We are also told that to be worthy—or attractive enough to be considered worthy—we need our hair, makeup and smiles to look a certain way. Have you noticed that many female reporters and newscasters on TV wear false eyelashes and have unnaturally white teeth? Before long, these trends become standards by which the rest of us feel we must live and judge ourselves accordingly.
Propaganda is designed to make money for the companies behind the advertising. It sends messages that, even when untrue, become embedded in our minds whether we want them there or not. How many eating disorders are born out of viewers consuming this content? Millions of people are living in a state of dissatisfaction with their bodies and their worthiness. It is heartbreaking.
Society dictates a rigid, concrete description of how things should be, an unattainable standard for most people. There is little room for unique interpretation or independent thought, which steals personal power from its audience, a little bit at a time, over and over again.
The Impressionists’ paintings invite viewers to immerse themselves in the ethereal scenes on the canvas, allowing each person’s feelings to take precedence above all else. The viewer is encouraged to look at the paintings with an open mind, bringing their own life experience to the moment. Why can’t we do that with ourselves?
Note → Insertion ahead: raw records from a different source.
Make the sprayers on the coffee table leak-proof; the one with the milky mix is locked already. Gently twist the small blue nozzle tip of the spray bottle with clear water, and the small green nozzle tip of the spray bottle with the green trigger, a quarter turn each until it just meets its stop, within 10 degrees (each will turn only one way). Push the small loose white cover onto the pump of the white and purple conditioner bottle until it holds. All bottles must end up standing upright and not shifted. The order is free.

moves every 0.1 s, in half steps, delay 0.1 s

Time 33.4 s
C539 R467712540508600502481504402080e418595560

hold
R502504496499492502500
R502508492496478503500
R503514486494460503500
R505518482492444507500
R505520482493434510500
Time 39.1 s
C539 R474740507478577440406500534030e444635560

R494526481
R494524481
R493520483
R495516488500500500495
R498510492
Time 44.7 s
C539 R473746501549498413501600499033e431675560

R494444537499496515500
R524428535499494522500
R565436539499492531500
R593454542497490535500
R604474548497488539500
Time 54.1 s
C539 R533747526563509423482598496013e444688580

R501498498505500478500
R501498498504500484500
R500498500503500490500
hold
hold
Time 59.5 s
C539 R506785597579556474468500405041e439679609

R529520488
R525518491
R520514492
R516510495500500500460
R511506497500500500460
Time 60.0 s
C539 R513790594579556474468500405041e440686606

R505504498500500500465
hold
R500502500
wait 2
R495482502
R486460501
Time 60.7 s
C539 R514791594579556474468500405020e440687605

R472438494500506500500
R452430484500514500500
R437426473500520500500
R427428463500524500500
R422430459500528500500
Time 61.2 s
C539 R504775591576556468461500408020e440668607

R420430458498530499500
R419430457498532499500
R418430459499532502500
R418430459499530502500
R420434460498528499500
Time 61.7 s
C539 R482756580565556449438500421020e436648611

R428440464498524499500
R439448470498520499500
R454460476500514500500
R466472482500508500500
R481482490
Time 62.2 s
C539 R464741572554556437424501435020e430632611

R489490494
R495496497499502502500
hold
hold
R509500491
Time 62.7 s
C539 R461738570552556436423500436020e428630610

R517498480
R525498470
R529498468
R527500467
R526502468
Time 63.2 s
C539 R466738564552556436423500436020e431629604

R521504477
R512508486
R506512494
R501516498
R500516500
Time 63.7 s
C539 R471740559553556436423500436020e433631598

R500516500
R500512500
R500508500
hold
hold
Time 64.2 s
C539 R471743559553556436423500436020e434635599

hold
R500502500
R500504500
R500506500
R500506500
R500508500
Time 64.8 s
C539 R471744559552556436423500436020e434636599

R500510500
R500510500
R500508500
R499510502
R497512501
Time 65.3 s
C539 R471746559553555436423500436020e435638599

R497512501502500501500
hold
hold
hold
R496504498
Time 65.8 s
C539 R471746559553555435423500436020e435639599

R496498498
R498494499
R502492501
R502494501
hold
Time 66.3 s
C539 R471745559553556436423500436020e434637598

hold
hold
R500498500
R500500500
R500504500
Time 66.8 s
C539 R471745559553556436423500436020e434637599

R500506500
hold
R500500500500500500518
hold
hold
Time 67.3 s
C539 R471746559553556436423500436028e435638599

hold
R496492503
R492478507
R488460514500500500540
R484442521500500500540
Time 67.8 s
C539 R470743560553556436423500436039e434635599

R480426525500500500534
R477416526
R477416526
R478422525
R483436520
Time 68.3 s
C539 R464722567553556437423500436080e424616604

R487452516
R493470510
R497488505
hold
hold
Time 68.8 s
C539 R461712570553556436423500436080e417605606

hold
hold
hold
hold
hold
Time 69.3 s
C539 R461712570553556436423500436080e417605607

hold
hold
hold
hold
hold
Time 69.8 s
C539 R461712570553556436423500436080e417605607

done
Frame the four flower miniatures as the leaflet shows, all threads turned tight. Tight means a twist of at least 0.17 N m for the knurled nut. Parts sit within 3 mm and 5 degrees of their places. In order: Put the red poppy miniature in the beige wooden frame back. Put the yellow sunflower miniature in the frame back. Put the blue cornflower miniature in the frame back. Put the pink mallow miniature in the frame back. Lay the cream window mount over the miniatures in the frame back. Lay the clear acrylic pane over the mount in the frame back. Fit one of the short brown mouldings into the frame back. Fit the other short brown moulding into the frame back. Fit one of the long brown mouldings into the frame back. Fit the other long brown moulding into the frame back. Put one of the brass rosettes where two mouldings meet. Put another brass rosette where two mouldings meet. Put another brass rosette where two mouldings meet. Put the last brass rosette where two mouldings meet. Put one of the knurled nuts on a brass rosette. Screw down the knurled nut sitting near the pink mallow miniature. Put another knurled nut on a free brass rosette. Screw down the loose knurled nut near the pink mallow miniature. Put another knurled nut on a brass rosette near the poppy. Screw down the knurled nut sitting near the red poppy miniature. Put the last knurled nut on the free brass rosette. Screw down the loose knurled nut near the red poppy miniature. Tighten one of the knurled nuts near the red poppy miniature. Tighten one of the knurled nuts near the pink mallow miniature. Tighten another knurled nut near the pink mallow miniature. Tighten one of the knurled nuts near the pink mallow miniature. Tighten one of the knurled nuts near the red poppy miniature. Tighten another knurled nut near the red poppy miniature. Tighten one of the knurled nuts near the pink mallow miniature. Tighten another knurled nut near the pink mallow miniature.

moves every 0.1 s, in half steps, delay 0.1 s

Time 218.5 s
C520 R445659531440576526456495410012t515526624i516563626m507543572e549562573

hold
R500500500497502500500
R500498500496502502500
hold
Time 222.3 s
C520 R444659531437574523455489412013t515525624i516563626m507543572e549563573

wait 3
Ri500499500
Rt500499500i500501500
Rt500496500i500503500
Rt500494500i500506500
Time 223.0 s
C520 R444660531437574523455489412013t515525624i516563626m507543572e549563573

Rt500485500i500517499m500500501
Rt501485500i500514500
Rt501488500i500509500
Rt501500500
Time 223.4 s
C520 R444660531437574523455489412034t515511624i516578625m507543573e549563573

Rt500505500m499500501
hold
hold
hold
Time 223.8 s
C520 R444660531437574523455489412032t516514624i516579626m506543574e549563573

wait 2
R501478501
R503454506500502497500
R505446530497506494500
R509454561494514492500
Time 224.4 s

I’ve been impressionable in the past, but now I’m taking a new approach. I’m choosing to change how I interpret being that “impressionable” and take back my power to be however I am rather than how society and diet culture tell me I should be. Similar to gazing at an Impressionist painting, I will allow myself to interpret the messages society telegraphs in a way that is true to myself rather than mindlessly buying into them.
Personal actions, such as paying attention to my language and behaviour around others, also matter. People notice these actions and words and absorb them without even trying. I never know what effect I might have on others, so I need to be mindful of the messages I’m sending. We can each make a difference in our own small ways by simply paying attention.
In other words, we can all become Impressionists, one word and action at a time and transform our world into a place of light, acceptance and beauty.